[PyTorch] Preserve router leading dimensions

harryzhou2000 · harryzhou2000 · commit 49c6553641e6 · 2026-06-15T20:31:07.000-07:00
Signed-off-by: Harry Zhou &lt;hhanyu@nvidia.com&gt;
diff --git a/tests/pytorch/test_fused_router.py b/tests/pytorch/test_fused_router.py
@@ -390,6 +390,33 @@ def test_topk_softmax(
     )
 
 
+@pytest.mark.parametrize("topk_index_dtype", [None, torch.int16])
+def test_topk_preserves_leading_dims(topk_index_dtype):
+    num_tokens = 128
+    num_experts = 32
+    topk = 4
+    logits = torch.randn(num_tokens, 2, num_experts, device="cuda", dtype=torch.float32)
+    topk_indices = None
+    if topk_index_dtype is not None:
+        topk_indices = torch.empty(num_tokens, 2, topk, device="cuda", dtype=topk_index_dtype)
+
+    probs, routing_output = fused_topk_with_score_function(
+        logits=logits,
+        topk=topk,
+        use_pre_softmax=False,
+        num_groups=None,
+        group_topk=None,
+        scaling_factor=None,
+        score_function="softmax",
+        expert_bias=None,
+        topk_indices=topk_indices,
+    )
+
+    assert probs.shape == logits.shape
+    expected_routing_shape = topk_indices.shape if topk_indices is not None else logits.shape
+    assert routing_output.shape == expected_routing_shape
+
+
 @pytest.mark.parametrize("dtype", [torch.float32])
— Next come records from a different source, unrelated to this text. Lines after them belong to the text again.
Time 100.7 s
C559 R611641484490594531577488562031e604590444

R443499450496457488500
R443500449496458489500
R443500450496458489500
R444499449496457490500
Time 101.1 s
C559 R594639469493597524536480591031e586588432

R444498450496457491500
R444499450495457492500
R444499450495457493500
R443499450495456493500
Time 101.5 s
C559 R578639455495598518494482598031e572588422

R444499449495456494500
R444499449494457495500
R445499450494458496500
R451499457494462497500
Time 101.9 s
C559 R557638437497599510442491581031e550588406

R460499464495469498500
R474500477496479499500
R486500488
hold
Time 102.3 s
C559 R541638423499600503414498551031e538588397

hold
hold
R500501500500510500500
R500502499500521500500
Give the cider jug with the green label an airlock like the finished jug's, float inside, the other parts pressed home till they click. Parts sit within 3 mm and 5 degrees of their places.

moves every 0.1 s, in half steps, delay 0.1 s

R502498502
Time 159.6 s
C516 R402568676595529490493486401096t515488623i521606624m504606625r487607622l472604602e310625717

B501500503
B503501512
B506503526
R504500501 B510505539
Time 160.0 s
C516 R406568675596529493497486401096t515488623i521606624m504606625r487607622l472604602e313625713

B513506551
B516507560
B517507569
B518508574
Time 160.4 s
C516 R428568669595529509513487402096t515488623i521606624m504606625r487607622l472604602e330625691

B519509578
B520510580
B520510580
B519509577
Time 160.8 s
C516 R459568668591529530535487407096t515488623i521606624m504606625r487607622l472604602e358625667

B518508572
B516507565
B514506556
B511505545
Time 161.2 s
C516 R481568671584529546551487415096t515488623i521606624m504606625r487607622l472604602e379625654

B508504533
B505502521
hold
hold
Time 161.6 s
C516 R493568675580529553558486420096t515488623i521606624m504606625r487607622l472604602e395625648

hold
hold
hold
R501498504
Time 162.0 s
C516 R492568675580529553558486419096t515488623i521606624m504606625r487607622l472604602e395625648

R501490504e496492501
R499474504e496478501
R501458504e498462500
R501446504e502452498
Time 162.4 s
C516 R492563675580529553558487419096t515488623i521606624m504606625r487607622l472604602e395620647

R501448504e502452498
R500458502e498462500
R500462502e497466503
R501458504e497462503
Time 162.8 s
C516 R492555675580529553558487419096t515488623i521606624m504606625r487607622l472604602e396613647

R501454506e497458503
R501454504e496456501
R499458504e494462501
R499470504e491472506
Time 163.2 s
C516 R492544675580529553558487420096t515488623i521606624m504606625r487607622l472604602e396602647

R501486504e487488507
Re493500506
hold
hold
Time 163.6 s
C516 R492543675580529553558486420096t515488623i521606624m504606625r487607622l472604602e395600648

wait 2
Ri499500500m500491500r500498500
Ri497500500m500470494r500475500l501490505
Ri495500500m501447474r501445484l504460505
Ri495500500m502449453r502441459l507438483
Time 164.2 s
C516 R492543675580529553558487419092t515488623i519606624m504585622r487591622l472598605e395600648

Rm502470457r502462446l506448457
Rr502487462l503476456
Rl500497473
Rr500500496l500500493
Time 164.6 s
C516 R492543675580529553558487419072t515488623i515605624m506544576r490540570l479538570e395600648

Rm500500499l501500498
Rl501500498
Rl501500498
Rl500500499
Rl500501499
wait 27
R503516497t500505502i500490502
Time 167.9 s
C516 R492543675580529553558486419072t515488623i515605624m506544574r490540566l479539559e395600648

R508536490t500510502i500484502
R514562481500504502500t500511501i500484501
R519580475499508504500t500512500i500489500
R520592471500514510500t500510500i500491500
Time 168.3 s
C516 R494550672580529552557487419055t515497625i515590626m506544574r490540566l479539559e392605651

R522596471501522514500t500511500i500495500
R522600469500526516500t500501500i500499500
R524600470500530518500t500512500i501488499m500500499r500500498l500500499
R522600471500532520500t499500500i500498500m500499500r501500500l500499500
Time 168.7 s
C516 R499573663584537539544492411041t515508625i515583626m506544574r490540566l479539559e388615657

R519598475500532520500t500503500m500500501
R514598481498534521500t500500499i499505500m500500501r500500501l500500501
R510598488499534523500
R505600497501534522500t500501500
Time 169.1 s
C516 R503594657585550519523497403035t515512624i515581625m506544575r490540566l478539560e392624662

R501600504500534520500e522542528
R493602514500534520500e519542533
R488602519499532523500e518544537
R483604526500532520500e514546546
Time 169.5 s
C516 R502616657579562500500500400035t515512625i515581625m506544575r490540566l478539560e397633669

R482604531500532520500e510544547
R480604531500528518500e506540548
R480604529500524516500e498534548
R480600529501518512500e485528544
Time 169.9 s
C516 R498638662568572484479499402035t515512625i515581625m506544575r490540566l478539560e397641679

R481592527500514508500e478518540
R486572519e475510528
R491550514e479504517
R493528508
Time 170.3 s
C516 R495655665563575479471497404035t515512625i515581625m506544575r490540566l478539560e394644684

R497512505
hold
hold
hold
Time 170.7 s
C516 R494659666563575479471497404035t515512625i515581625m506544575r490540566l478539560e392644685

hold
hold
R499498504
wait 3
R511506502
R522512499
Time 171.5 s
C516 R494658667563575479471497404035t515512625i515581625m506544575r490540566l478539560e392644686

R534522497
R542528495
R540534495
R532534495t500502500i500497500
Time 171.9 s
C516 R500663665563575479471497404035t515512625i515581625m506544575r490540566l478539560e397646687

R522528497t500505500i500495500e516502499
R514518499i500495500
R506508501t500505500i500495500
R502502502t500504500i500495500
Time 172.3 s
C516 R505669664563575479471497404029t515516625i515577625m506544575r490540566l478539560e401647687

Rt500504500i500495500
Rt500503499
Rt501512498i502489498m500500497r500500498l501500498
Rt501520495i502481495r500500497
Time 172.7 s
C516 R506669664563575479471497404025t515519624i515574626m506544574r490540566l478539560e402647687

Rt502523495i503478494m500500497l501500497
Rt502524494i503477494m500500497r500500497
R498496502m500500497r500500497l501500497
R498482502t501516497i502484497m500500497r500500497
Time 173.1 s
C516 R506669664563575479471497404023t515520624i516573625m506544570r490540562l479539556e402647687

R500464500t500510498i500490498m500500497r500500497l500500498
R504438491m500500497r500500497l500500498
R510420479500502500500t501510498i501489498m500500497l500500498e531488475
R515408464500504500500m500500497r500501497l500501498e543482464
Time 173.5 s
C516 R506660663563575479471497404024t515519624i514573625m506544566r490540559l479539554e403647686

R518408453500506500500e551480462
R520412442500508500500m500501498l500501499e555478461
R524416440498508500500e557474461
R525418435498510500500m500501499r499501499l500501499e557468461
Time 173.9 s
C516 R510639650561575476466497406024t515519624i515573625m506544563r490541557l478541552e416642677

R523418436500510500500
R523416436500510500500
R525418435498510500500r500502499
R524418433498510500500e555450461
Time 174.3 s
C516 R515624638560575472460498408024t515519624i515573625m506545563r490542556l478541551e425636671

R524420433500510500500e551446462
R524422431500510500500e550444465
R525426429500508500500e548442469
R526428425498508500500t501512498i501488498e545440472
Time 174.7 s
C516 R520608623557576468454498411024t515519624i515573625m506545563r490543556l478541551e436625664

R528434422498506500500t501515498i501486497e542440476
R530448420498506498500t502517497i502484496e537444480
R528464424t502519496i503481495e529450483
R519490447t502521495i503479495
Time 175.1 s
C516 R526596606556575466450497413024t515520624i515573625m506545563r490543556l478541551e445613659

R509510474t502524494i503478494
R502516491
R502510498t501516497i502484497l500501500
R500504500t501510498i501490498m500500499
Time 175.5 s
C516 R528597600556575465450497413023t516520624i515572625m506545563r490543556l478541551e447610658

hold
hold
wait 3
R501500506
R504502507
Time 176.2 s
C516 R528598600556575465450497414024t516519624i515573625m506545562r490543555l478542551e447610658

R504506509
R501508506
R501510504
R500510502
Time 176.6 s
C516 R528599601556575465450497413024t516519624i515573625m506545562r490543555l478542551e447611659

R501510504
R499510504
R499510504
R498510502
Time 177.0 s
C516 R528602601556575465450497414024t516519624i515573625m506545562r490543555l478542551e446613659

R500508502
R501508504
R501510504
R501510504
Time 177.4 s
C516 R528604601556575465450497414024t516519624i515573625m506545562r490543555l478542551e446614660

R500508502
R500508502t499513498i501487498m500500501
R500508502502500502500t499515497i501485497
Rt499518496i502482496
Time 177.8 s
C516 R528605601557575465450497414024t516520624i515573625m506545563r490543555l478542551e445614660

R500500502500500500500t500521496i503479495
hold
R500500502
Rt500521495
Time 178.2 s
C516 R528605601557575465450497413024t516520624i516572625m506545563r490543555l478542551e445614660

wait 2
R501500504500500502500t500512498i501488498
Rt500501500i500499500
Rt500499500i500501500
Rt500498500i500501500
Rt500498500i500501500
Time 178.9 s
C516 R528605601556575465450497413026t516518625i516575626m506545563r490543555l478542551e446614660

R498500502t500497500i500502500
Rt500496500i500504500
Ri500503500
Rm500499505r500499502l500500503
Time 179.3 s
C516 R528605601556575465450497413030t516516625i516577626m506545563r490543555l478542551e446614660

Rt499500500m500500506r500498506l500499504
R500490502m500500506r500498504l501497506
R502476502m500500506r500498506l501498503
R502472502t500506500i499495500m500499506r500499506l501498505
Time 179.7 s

 @pytest.mark.parametrize("num_tokens", [2048, 7168])
 @pytest.mark.parametrize("num_experts", [1024, 256, 128, 32])
diff --git a/transformer_engine/pytorch/csrc/extensions/router.cpp b/transformer_engine/pytorch/csrc/extensions/router.cpp
@@ -47,19 +47,18 @@ static bool is_supported_dense_index_dtype(at::ScalarType dtype) {
 }
 
 static void check_dense_topk_indices(const at::Tensor &topk_indices, const at::Tensor &ref,
-                                     int64_t num_tokens, int topk) {
+                                     c10::IntArrayRef leading_dims, int topk) {
   TORCH_CHECK(topk_indices.is_cuda(), "topk_indices must be a CUDA tensor");
   TORCH_CHECK(topk_indices.device() == ref.device(), "topk_indices must be on the same device as ",
               "the logits/grad tensor");
   TORCH_CHECK(topk_indices.is_contiguous(), "topk_indices must be contiguous");
   TORCH_CHECK(is_supported_dense_index_dtype(topk_indices.scalar_type()),
               "topk_indices dtype must be int16, int32, or int64, got ",
               topk_indices.scalar_type());
-  TORCH_CHECK(topk_indices.numel() == num_tokens * static_cast<int64_t>(topk),
-              "topk_indices must contain num_tokens * topk elements, got ", topk_indices.numel(),
-              " but expected ", num_tokens * static_cast<int64_t>(topk));
-  TORCH_CHECK(topk_indices.dim() >= 1 && topk_indices.size(-1) == topk,
-              "topk_indices last dimension must be topk=", topk, ", got shape ",
+  std::vector<int64_t> expected_shape(leading_dims.begin(), leading_dims.end());
+  expected_shape.push_back(static_cast<int64_t>(topk));
+  TORCH_CHECK(topk_indices.sizes() == expected_shape,
+              "topk_indices shape must be [*leading_dims, topk]=", expected_shape, ", got ",
               topk_indices.sizes());
 }
 
@@ -97,7 +96,7 @@ std::tuple<at::Tensor, at::Tensor, at::Tensor> fused_topk_with_score_function_fw
     TORCH_CHECK(routing_map_format == NVTE_ROUTING_MAP_FORMAT_BYTEMAP,
                 "topk_indices output cannot be combined with non-default routing_map_format; "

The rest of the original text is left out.